Quand les contes créoles réunionnais défient les maîtres: de Madame Desbassayns à Tijan, la ruse plus forte que le fouet

Dans la nuit réunionnaise, une parole qui résiste

Le soir tombe, la mer gronde, et déjà le gramoun appelait: « Vyin écoute zistoir kréol… ». Dans zot ti caz, les enfants se serrent, mi-figue mi-raisin. La peur grimpe. Pourtant, personne ne bouge.

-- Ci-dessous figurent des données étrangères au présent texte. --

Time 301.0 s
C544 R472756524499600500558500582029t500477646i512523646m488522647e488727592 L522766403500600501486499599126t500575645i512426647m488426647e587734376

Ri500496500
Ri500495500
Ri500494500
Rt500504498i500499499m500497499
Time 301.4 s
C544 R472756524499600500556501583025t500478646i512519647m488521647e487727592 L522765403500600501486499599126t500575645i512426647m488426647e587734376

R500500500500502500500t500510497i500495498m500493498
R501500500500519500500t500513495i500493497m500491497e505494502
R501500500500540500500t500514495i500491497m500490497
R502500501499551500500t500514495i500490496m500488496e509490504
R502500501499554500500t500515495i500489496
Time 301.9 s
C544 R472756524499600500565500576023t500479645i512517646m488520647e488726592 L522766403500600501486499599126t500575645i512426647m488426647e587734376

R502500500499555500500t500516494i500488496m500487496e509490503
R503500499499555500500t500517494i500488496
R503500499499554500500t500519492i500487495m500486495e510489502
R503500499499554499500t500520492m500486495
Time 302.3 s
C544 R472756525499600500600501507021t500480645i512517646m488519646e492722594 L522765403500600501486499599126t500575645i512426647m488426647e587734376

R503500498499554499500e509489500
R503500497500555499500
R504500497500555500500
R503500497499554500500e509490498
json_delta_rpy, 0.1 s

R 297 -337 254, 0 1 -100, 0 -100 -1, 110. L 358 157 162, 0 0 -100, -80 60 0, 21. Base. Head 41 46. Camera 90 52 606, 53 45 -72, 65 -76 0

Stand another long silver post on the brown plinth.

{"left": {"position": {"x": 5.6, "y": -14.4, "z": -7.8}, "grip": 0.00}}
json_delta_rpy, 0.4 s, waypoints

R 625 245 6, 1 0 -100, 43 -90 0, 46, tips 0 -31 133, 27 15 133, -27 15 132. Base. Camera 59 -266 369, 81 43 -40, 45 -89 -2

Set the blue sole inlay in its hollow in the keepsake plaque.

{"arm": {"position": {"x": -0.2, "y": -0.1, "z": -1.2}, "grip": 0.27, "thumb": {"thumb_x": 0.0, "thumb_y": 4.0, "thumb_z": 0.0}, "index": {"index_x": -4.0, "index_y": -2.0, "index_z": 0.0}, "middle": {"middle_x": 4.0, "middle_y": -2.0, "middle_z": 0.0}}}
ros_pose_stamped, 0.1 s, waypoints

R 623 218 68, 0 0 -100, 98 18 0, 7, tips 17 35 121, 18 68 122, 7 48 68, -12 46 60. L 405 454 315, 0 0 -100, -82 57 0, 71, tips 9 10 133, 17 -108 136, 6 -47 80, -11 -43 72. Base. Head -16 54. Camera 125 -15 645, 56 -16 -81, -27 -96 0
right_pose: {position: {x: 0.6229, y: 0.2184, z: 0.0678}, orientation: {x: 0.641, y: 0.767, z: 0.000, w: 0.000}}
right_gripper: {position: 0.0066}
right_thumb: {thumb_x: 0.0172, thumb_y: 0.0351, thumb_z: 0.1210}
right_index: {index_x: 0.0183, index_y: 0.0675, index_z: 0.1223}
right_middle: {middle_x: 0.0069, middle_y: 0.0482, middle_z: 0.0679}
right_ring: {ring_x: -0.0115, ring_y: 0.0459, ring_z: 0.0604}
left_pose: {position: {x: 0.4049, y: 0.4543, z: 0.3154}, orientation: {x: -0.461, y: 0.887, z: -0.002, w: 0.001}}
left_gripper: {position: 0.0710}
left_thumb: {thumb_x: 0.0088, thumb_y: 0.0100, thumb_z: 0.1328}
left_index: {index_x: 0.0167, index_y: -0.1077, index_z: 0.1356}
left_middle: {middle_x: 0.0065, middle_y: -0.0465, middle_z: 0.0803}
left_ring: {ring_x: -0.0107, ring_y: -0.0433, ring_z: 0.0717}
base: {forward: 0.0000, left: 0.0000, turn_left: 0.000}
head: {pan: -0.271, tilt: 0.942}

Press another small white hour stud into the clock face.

Car ici, à l’île de La Réunion, la parole ne sert pas seulement à faire peur. Elle soigne, elle protège, elle se venge aussi. Dans les plantations, au temps de l’esclavage, les maîtres tenaient le fouet. Mais les esclavagisés gardaient une arme invisible: le rakontaz zistoir, ces contes créoles où la ruse renverse l’ordre du monde.

Entre rires nerveux et frissons, une question se glisse dans chaque histoire : comment rester humain quand tout veut vous réduire à une chose ? Cette question traverse les siècles. Elle chemine dans les voix, des cases d’esclaves jusqu’aux scènes d’aujourd’hui, où des conteurs et conteuses font revivre ces récits en créole et en français.

Ainsi, les contes créoles réunionnais ne sont pas de simples histoires pour s’endormir. Ils sont un espace secret de liberté. Ils permettent d’imaginer un monde où le faible triomphe, où le misérable devient riche, où le diable lui-même finit roulé dans la farine. Peu à peu, ils font naître une nouvelle langue, le créole réunionnais, tissée de mots d’Afrique, de Madagascar, d’Europe, d’Inde et de Chine.

Cette parole circule, change, se transforme. Elle prend les chemins de traverse, comme ses héros. Elle passe de la bouche des nénènes aux carnets des chercheurs, puis aux livres, aux écoles, aux scènes de théâtre. Malgré les interdits, malgré la honte qu’on a parfois voulu coller au créole, elle n’a jamais complètement disparu.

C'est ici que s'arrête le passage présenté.